Personal electronic devices—Besides the USB devices just mentioned, cell phones and other data devices are problematic for several reasons. Cell phone cameras, Wi-Fi, Bluetooth, and hardwire connections are great ways to accomplish data theft. Some of the more advanced data companies can detect these devices being used, but no one has been able to detect a photo being taken of a computer screen. Cameras have some other ramifications. There have been sexual harassment and privacy cases against companies that allowed employees to have cameras on them at work.

Passwords—Password sharing is still the biggest problem for data security. Usually among co-workers, password sharing leads to some policy violations and access control issues, but when shared accidentally with outsiders, it can lead to real problems. A policy against password sharing should be enforced.
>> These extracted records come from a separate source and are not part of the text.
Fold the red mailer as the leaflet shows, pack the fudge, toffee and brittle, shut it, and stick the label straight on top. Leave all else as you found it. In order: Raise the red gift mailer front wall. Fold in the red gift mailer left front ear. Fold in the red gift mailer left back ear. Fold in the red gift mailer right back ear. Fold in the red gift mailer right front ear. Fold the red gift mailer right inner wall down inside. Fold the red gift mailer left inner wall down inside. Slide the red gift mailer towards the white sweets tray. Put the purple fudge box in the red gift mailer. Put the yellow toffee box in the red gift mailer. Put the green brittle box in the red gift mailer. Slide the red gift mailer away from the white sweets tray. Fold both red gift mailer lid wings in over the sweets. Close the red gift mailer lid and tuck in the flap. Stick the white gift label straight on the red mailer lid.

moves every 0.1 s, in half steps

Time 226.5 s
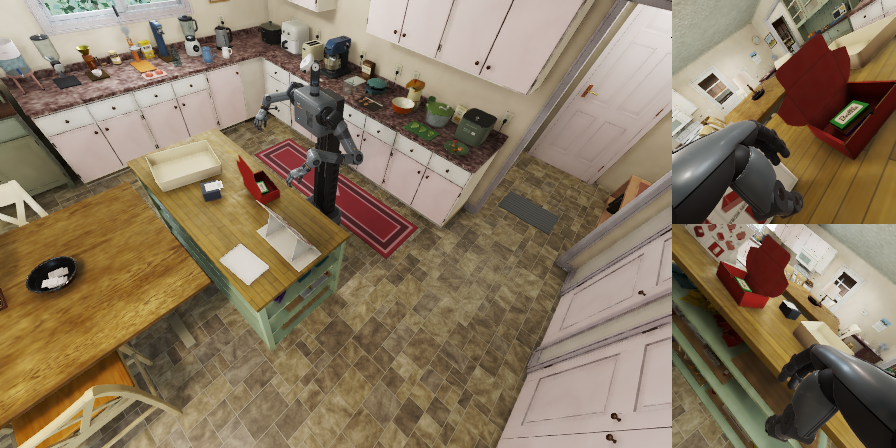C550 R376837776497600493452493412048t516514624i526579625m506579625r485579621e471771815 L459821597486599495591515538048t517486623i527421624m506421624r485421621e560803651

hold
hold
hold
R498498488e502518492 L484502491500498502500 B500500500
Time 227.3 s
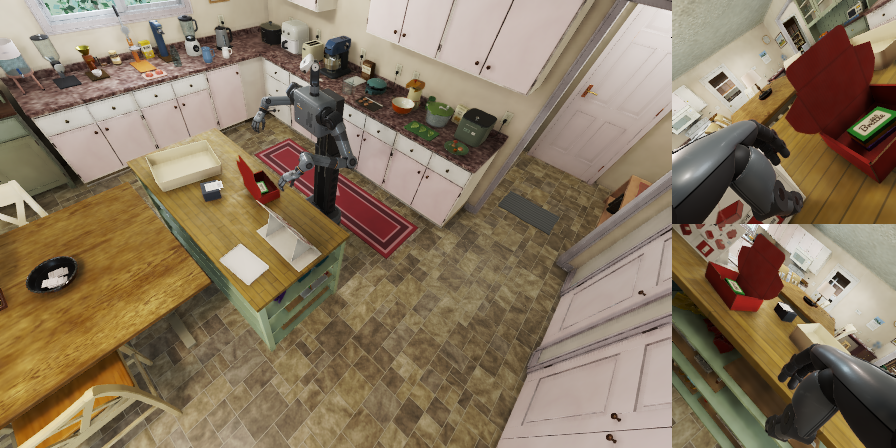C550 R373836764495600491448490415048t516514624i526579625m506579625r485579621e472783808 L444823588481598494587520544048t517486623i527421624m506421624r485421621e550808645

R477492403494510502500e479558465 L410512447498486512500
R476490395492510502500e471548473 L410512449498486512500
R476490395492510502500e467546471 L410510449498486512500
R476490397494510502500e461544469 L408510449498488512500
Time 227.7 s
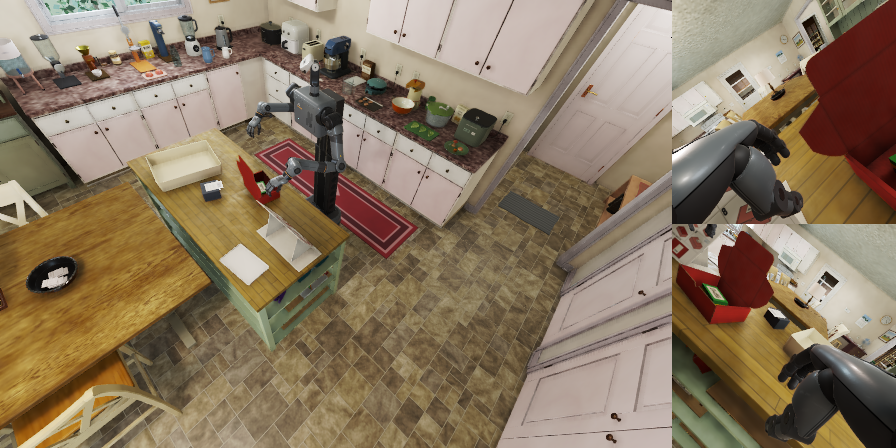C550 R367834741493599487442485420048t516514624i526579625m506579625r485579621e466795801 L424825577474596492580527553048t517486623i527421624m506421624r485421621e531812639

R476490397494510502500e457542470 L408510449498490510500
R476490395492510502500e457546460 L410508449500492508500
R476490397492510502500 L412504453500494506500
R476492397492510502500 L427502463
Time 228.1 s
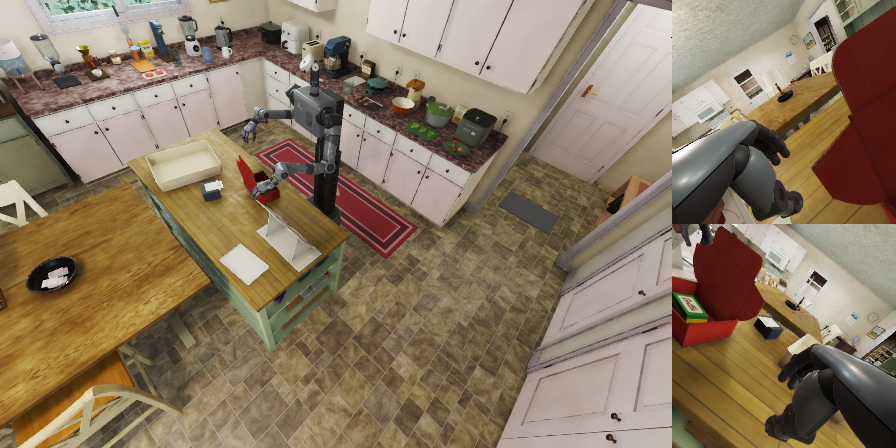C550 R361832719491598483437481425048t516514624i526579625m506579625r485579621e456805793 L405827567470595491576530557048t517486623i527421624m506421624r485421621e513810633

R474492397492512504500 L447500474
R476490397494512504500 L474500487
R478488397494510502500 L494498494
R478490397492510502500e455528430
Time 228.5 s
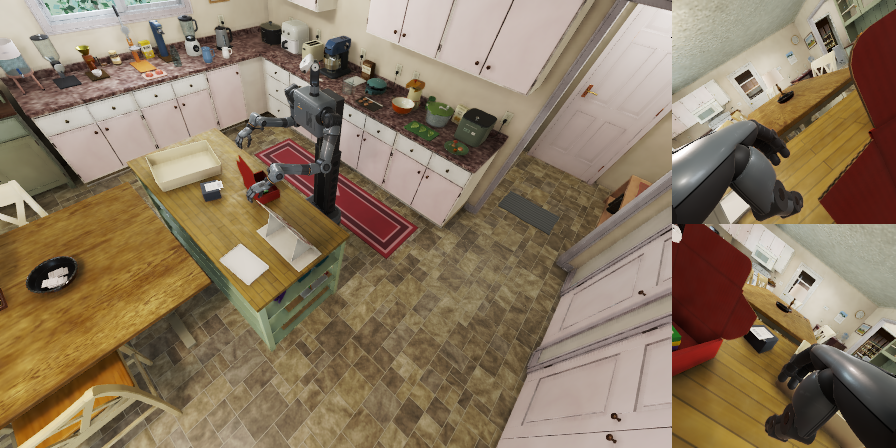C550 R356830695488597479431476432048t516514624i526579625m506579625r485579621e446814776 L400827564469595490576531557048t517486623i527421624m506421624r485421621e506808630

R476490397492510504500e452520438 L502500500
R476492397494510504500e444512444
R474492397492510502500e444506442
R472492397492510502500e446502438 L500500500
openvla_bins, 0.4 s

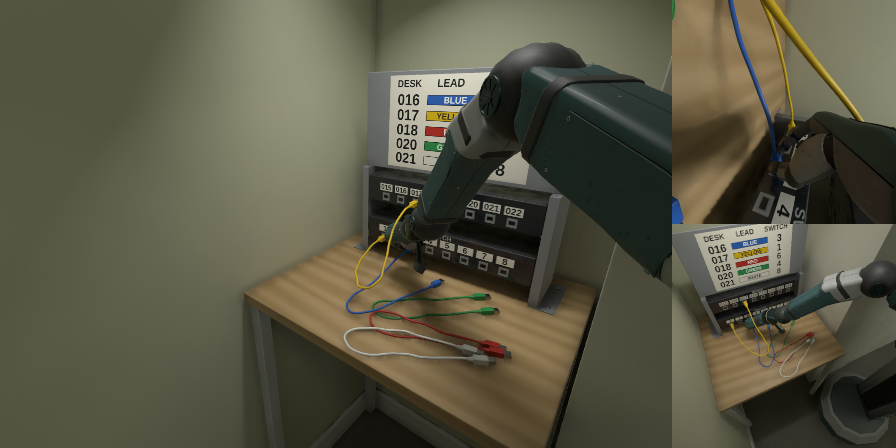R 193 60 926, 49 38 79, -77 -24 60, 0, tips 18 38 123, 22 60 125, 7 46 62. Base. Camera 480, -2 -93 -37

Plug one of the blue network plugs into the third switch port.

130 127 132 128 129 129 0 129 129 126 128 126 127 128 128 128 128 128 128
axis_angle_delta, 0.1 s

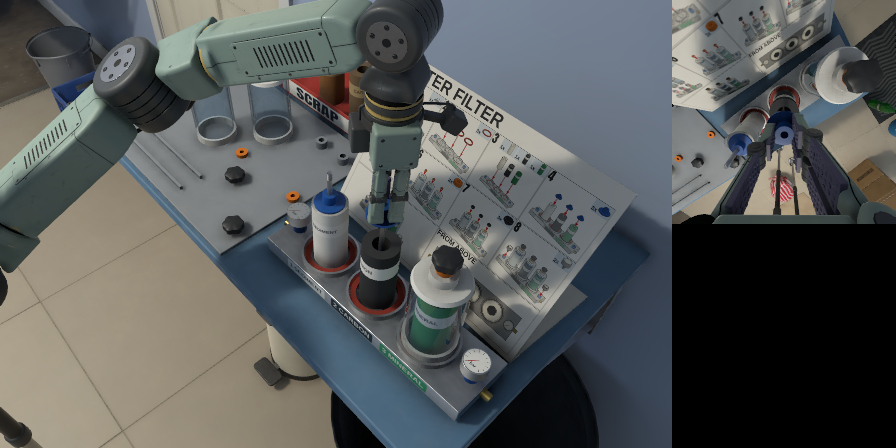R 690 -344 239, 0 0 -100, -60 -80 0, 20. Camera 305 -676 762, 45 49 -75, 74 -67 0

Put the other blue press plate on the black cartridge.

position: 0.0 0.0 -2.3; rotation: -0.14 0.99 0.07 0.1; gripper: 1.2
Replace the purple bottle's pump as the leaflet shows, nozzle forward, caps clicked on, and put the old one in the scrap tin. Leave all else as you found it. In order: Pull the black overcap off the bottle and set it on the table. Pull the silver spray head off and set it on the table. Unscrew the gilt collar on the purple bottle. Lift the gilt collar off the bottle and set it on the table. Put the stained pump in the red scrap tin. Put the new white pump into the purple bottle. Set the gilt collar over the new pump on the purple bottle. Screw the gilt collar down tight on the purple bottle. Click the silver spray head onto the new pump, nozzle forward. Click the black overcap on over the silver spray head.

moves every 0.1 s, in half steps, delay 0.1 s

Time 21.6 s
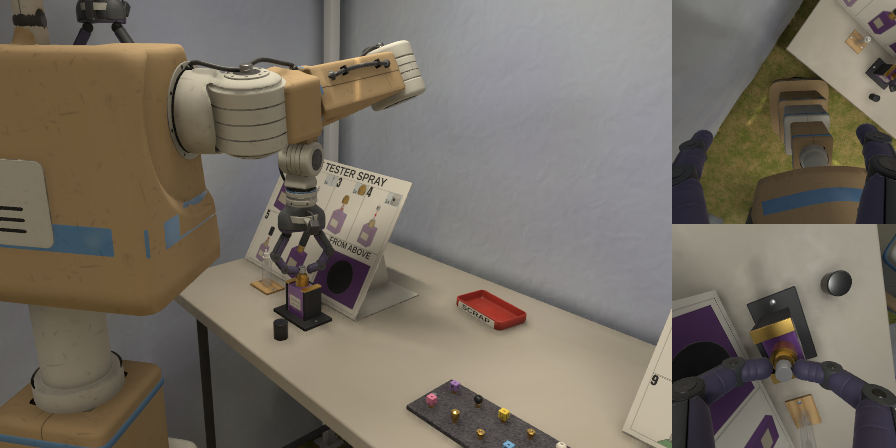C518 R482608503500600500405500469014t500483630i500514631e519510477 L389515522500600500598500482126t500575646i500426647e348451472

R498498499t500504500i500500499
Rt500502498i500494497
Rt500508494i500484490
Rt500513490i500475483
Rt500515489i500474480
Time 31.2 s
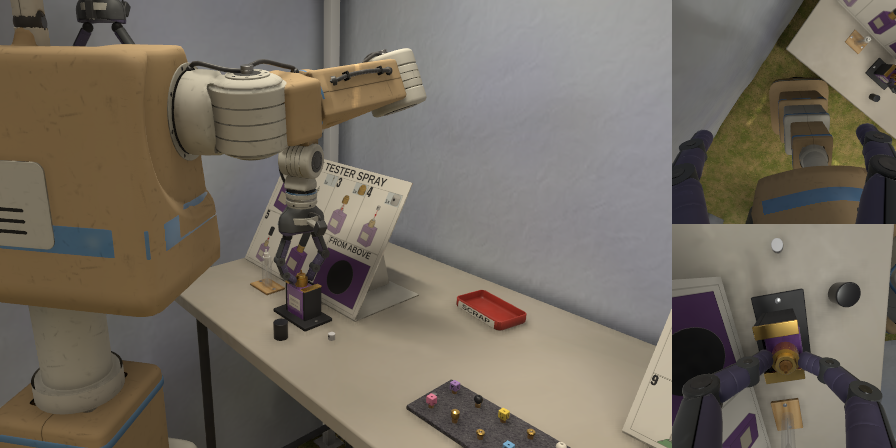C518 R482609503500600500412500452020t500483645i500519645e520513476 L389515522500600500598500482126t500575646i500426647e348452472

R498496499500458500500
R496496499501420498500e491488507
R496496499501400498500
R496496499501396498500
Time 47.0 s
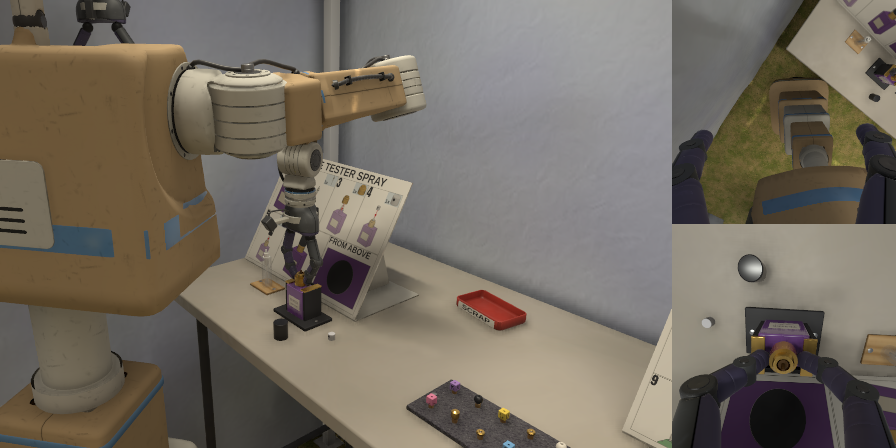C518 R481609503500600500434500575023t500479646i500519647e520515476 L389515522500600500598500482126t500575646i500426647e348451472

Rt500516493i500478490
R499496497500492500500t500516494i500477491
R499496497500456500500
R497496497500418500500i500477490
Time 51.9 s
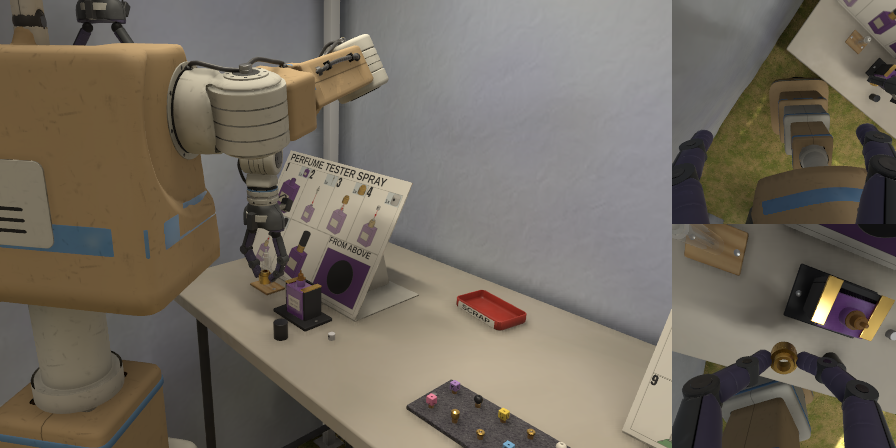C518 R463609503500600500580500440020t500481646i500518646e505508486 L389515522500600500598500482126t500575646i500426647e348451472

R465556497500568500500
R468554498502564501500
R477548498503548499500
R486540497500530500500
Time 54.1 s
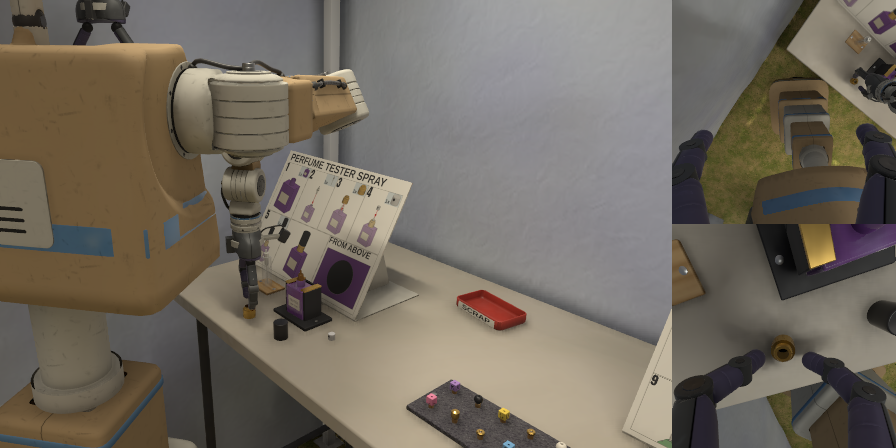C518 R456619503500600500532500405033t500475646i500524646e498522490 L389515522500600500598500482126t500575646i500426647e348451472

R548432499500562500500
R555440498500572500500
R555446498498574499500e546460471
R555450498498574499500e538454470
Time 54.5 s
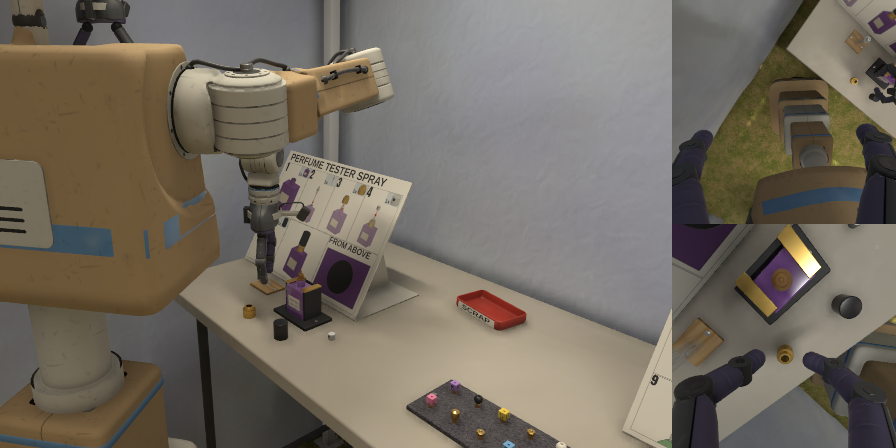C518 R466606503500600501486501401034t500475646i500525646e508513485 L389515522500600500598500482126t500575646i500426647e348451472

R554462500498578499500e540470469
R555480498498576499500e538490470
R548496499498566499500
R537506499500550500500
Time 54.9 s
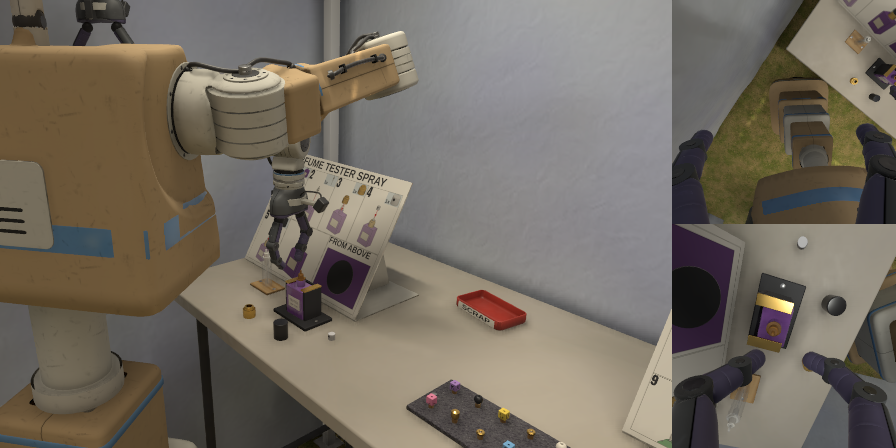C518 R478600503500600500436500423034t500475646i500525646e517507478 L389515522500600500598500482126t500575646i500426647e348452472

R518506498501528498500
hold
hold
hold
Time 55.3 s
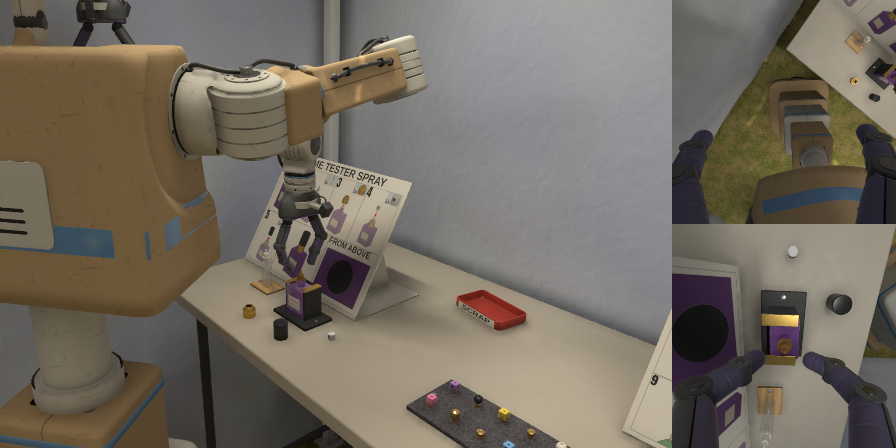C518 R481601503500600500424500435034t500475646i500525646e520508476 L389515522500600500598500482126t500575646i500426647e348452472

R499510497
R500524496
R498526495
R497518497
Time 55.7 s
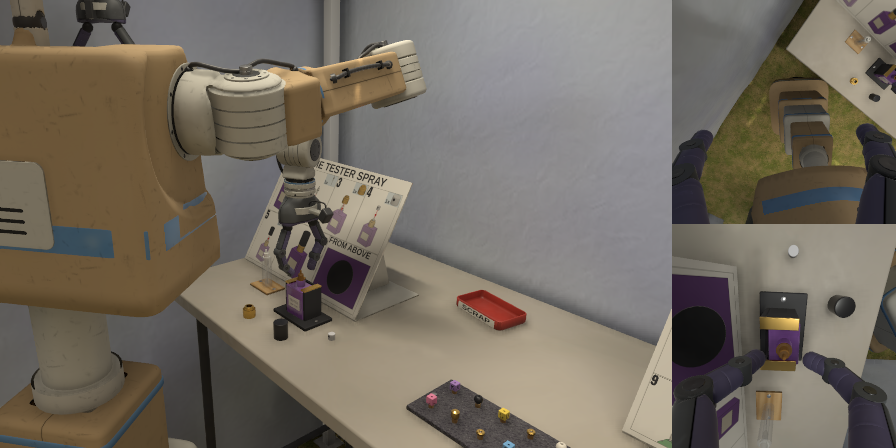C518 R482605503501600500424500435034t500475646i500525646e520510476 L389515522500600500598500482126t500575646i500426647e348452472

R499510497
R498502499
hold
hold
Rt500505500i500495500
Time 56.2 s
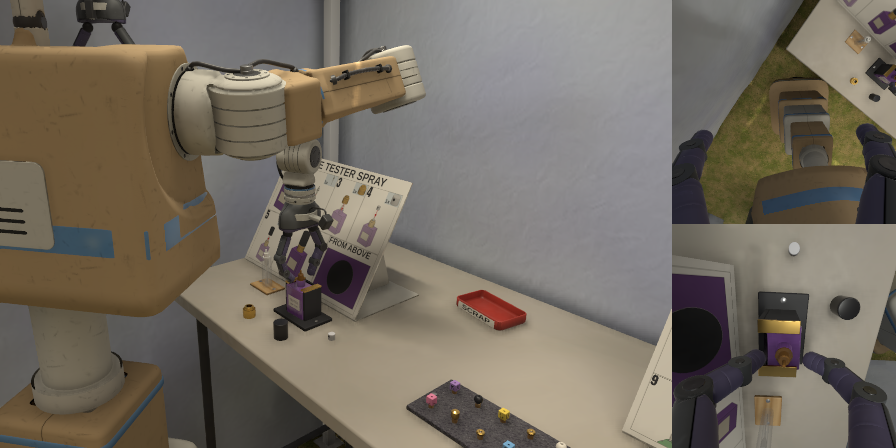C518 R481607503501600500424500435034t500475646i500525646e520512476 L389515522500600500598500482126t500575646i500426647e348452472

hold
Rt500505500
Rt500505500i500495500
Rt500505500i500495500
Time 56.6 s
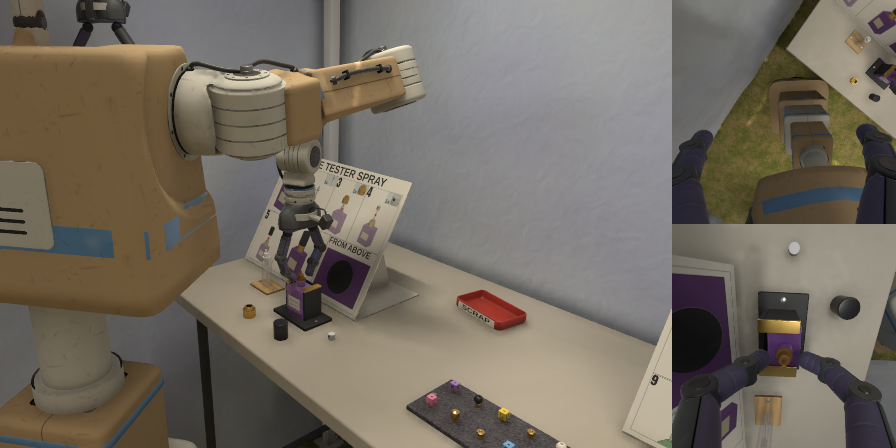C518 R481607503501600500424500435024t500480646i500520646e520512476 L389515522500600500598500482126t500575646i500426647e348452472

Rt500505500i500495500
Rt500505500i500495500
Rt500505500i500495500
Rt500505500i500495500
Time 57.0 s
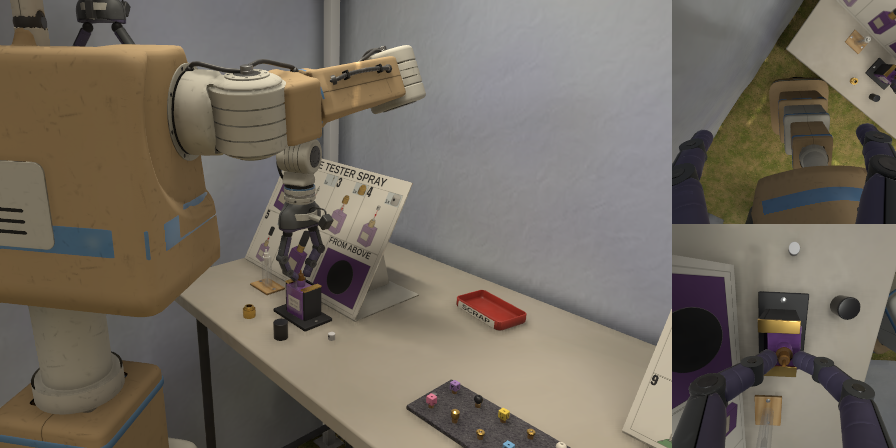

Internet/email filtering—Many companies have Web filters; presumably to keep workers from being distracted by nonwork-related Web sites. A more important reason is to avoid malicious sites. Just entering an unverified site can download a virus or cause other technical problems. Those filters usually are experienced-based, meaning that they are not put on the exclusion list until someone finds out about it. This means an email can have a link to a malicious site that has not been vetted and can inadvertently download something bad.

One thing you do not want at work is your employees abusing the Internet. Besides being a distraction of their real work, and the possibility of downloading viruses (mentioned previously), there are some other issues. Viewing and downloading pornography, for example, could result in sexual harassment issues. What if it is child pornography or exploitation? Keeping these filters current and strict keeps everyone out of trouble.

DATA INVESTIGATIONS

Another point of convergence for IT and Security comes in the form of investigations. Data evidence is critical in many investigations now and both departments need to work together. For example, it is common to use archived emails as evidence in a sexual harassment case. There are many systems within a hotel that house or process information that you will need from time to time. You need to set up that relationship in advance so you can get to the data quickly and cleanly when needed. A good IT department can go one step farther and alert you when problems occur. Web filters can monitor attempts to enter pornography sites, emails with key words, unusual login times and frequency, access level violations, etc. These triggers can be set in advance with a consistent response from Security and Human Resources (HR).